Evans syndrome is an autoimmune disease in which an individual's immune system attacks their own red blood cells, white blood cells, and/or platelets.[1][2] These events may occur simultaneously or one may follow on from the other.[3]

Its overall pathology resembles a combination of autoimmune hemolytic anemia and immune thrombocytopenic purpura.[1] Autoimmune hemolytic anemia is a condition in which the red blood cells that normally carry oxygen and carbon dioxide are destroyed by an autoimmune process. Immune thrombocytopenic purpura is a condition in which platelets are destroyed by an autoimmune process. Platelets are a component of blood that contribute to the formation of blood clots in the body to prevent bleeding.

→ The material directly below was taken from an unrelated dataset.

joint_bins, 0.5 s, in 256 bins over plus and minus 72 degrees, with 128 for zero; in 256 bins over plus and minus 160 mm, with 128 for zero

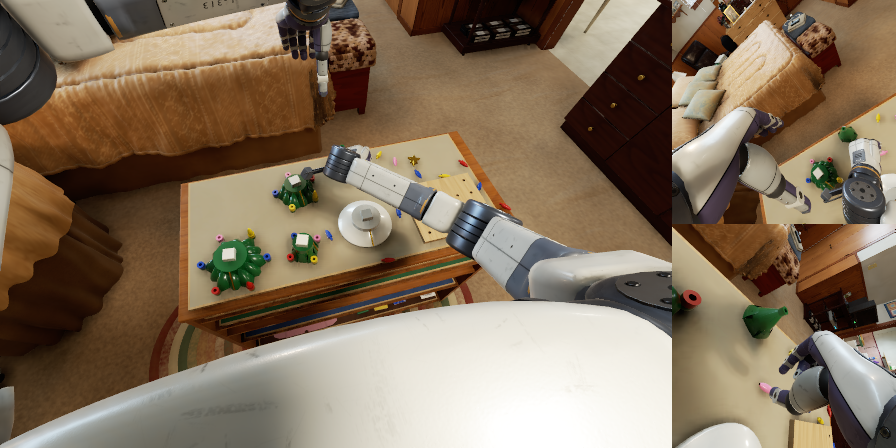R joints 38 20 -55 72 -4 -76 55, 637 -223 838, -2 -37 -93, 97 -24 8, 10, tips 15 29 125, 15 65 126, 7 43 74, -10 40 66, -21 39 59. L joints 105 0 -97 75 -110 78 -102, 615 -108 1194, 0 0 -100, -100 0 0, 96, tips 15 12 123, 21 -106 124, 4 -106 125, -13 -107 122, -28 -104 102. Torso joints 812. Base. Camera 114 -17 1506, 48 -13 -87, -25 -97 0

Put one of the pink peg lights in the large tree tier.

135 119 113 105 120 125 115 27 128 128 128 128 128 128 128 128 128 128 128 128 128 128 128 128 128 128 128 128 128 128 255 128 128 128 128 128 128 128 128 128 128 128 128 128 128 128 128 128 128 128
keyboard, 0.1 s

The syndrome was first described in 1951 by R. S. Evans and colleagues.[1]

Signs and symptoms[edit]

It has been variously reported that between 10%[4] and 23%[5] of patients who have autoimmune hemolytic anemia, will also have thrombocytopenia and thus Evans syndrome. The two features may occur together or sequentially.[6]


Although Evans syndrome seems to be a disorder of immune regulation, the exact pathophysiology is unknown. Autoantibodies targeted at different antigenic determinants on red cells and platelets are assumed to cause isolated episodes of hemolytic anemia and thrombocytopenia, respectively.[7]


The diagnosis is made upon blood tests to confirm not only hemolytic anemia and immune thrombocytopenic purpura, but also a positive direct antiglobulin test (DAT) and an absence of any known underlying cause.[3]

Other antibodies may occur directed against neutrophils and lymphocytes,[8] and "immunopancytopenia" has been suggested as a better term for this syndrome.[9]


Initial treatment is with glucocorticoid corticosteroids or intravenous immunoglobulin, a procedure that is also used in ITP cases.[10][11]  In children, good response to a short steroid course is achieved in approximately 80 percent of cases.[12]  Although the majority of cases initially respond well to treatment, relapses are not uncommon and immunosuppressive drugs (e.g. ciclosporin,[13][14] mycophenolate mofetil, vincristine[15] and danazol[16]) are subsequently used,[3] or combinations of these.[17]

The off-label use of rituximab (trade name Rituxan) has produced some good results in acute and refractory cases,[12][18] although further relapse may occur within a year.[3]  Splenectomy is effective in some cases,[19] but relapses are not uncommon.[20]

The only prospect for a permanent cure is the high-risk option of an allogeneic hematopoietic stem cell transplantation (SCT).[21][22]


In a nationwide study of Evans syndrome the median survival was 7.2 years (primary Evans syndrome: 10.9 years; secondary Evans syndrome: 1.7 years). Secondary Evans syndrome was associated with higher mortality rate than primary Evans syndrome, with a 5-year survival of 38%. Among patients with Evans syndrome, the prevailing causes of death were bleeding, infections, and hematological cancer.[23]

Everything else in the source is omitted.